Definition of invariant in English:

invariant

adjective

  • Never changing.

    ‘the pattern of cell divisions was found to be invariant’
    • ‘Among women, the long-term health effects of early parental support also appeared to be relatively invariant, with one exception.’
    • ‘Further analysis of the data revealed the presence of at least two fluorescent species and fitting to a bi-exponential model was performed assuming invariant lifetimes.’
    • ‘Replacement substitutions are extremely variable in rate, ranging from many sites that are essentially invariant to a few that evolve fairly rapidly.’
    • ‘The interactions of the individual dipoles in a magnet do not depend on any particular direction, and their dynamics are rotationally invariant.’
    • ‘Results for ecstasy and traditional hard drug users were highly invariant, but the ecstasy users' rate of previous hard drug use was much higher than that of any other group.’
    • ‘Absence of major oceanographic anomalies in the immediate vicinity of Johnston Atoll may contribute to relatively high and invariant survival in Brown Boobies.’
    • ‘In villages, families throng at the lone hand pump for the stuff: this is a sight that is so invariant in India that you might be forgiven for thinking hand pumps go back to Vedic times.’
    • ‘The results reveal 23 nonsynonymous changes and 127 invariant sites in total in the hinge region.’
    • ‘However, the scholarship of revivals has not emphasised the possibility of significant invariant qualities in appropriated or ‘revived’ folk culture.’
    • ‘Consistent with the close phylogenetic relationships of the species sampled, most nucleotide sites were invariant in pair wise comparisons.’
    • ‘The open time constants are invariant to ligand concentrations, suggesting that ligand binds exclusively to the closed channel.’
    • ‘In contrast, was relatively invariant among populations because the number of segregating sites was largely determined by the presence of both alleles.’
    • ‘Skuladottir and Charnov collaborated on a paper in 2000 predicting that indeed there are invariant rules for sex change and presenting shrimp data to bolster their claim.’
    • ‘As outlined above, we assumed that both environmentally induced variability and colony growth rates were relatively invariant within a population.’
    • ‘For a transactional leader, there are no universal invariant principles, policies, or goals applicable to all situations and at all times.’
    • ‘So looking at whether something makes people happy is largely futile.
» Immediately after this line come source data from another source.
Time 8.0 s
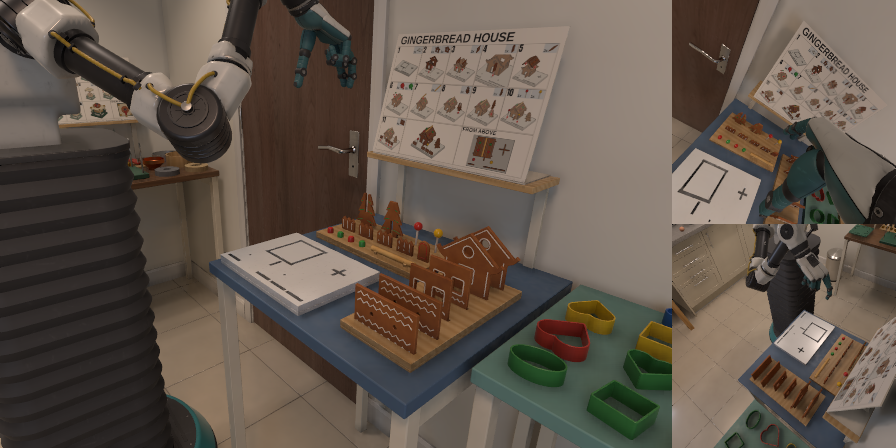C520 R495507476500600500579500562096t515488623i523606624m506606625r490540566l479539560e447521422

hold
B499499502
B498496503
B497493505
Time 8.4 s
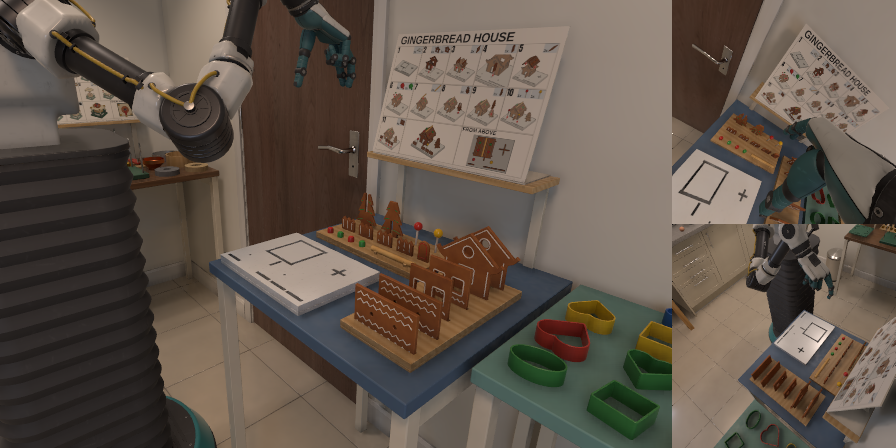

In statisticians' terms, you are looking for variance in something that is invariant.’
    • ‘As in all mixture problems, this model is not identifiable as the likelihood is invariant under any relabeling of the populations.’
    • ‘One of the diverged phenotypes in cultivated rice is observed in the patterns of coloration due to anthocyanin pigmentation in spite of invariant pigmentation in the wild forms of rice.’
    • ‘All these are invariant in our sequences, of both sets A and B.’
    • ‘This term is invariant to the change in reference genotype that allowed us to derive this equation.’
    unalterable, immutable, invariable, unvarying, invariant, changeless, firm, fixed, hard and fast, cast-iron, set in stone, set, decided, established, permanent, deep-rooted, enduring, abiding, lasting, indestructible, ineradicable, irreversible, unfading, constant, perpetual, eternal, lifelong
    View synonyms

noun

Mathematics
  • A function, quantity, or property that remains unchanged when a specified transformation is applied.

    • ‘For example, in Euclidean geometry, the relevant invariants are embodied in quantities that are not altered by geometric transformations such as rotations, dilations, and reflections.’
    • ‘Todd generalised the arithmetic genus and the invariants of the canonical system on an algebraic variety to a system of invariants of every codimension.’
    • ‘Also in 1887 Voigt first wrote down the transformations and showed that certain equations were invariant under these transformations.’
    • ‘At Freiburg, he took a course with Oskar Bolza on the theory of invariants, and a course on differential geometry and a history seminar with Alfred Loewy, one of the two professors at Freiburg.’
    • ‘Under their direction he laid the basis for the important work he was later to achieve in the fields of foundations of geometry, projective geometry, topology, differential invariants and spinors.’